Higher Expectations
There is little question that as a consequence of first the accounting scandals and later the financial crisis, the expectation of what boards can do has never been higher. “Where was the board?” is one of the most frequently asked questions in the aftermath of any corporate scandal, followed quickly by assessments of what individual board members bring to the company, the length of their tenure, their relationship to management outside of the boardroom and their capability to exercise their role as the shareholder’s representative.
Bethany McLean is the coauthor of The Smartest Guys in the Room, which documented the rise and fall of Enron, and All the Devils Are Here: The Hidden History of the Financial Collapse. In 2001, while a senior editor at Fortune, she wrote “Is Enron Overpriced?” That article was among the first to raise questions about the energy giant’s business model. She continues to write about business—and when called in June to ask her opinion on how boards have changed, or been changed, in the past 10 years, she was reflective.
The line between the accounting scandals and the subprime lending debacles that triggered the financial crisis are deep ethical lapses, she suggested. One striking difference is that in the more recent crisis the will to prosecute didn’t exist as fervently as what drove the investigations of the SEC, Department of Justice and other enforcement agencies back in the Enron era. But with or without crackdowns, crises that are later blamed in part on corporate governance failures continue to happen. Why?
According to McLean, who echoed a view shared by others interviewed for this story, directors are simply not capable of knowing what they don’t know, or what they aren’t being told. Directors, she says, “can be very smart and have worked in complex businesses, but if a disaster like the trading losses can happen under the nose of [JPMorgan Chase & Co. Chairman and CEO] Jamie Dimon, who’s considered the smartest banker in America, if not the world, for example, then what kind of chance does a director have in preventing what then happened?”
The Penn State Crisis
Governance failures were again blamed when earlier this year the report of a special investigator hired by the Penn State University board of trustees to review the actions of university officials related to the child sexual abuse committed by former assistant football coach Gerald A. Sandusky was released. During a press conference in Philadelphia, Louis Freeh said, “The board failed in its oversight. They did not create an atmosphere where the personnel and the senior officials were accountable to the board.”
Board Chair Karen Peetz, speaking at a separate press conference in Scranton, Pa., said, “The board of trustees…accepts full responsibly for the failures that occurred.”

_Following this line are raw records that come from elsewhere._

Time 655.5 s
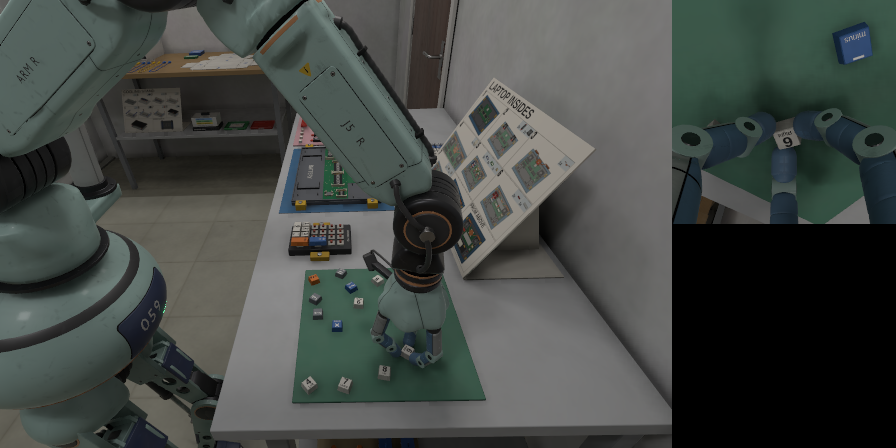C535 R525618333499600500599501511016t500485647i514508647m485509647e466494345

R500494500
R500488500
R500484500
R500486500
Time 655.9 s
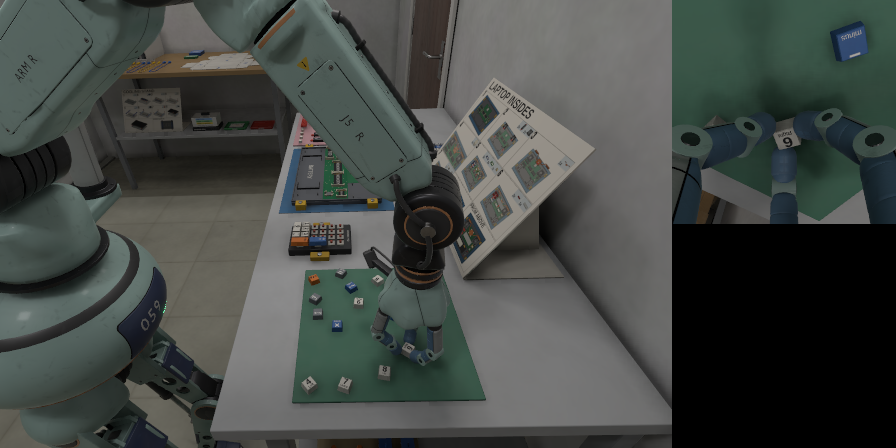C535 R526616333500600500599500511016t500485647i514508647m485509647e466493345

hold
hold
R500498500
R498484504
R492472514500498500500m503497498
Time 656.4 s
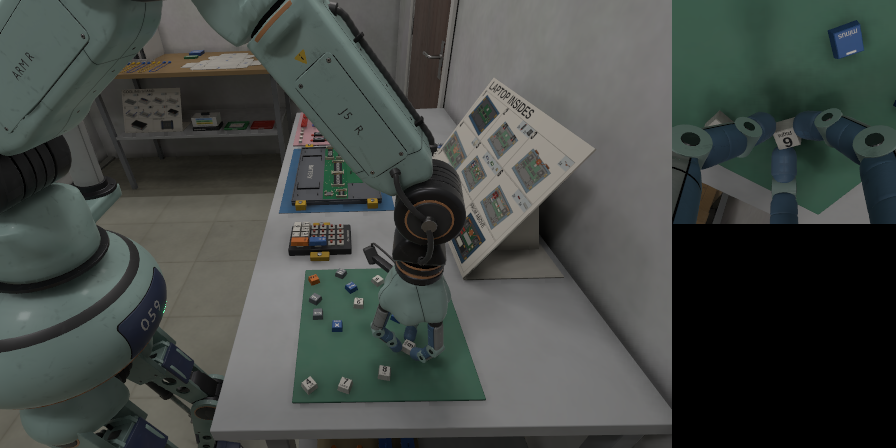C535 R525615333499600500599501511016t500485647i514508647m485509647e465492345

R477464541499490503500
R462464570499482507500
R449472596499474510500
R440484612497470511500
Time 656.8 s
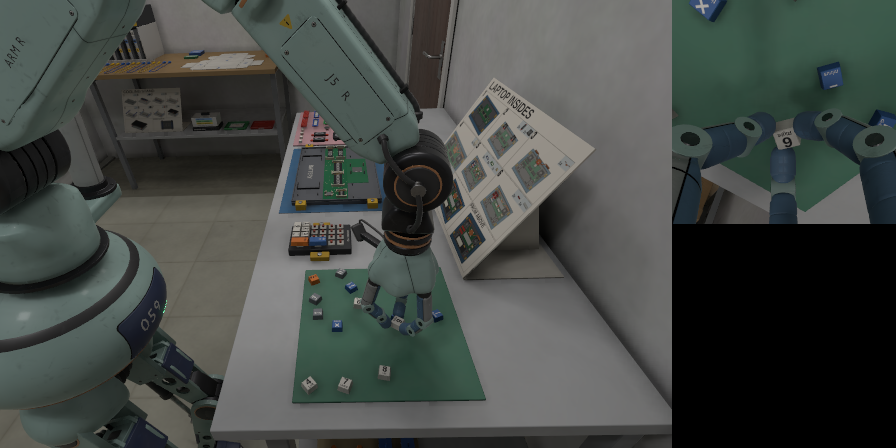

Even before Freeh released his report, the Penn State board had started to make needed changes, redesigning its committee structure in March to add audit, risk, legal and compliance. And the report, which included numerous suggestions on how the trustees could improve transparency, operations and communications, sounded all too familiar. The recommendations were focused on the structure, composition, eligibility requirements and term limits of the board. They also pointed to a need to have more independent trustees with no ties to the university.
One veteran director who has served on both private and public company boards, and who asked not to be quoted by name, suggests that all directors read the Freeh Report and simply ask themselves, “Could this be us?”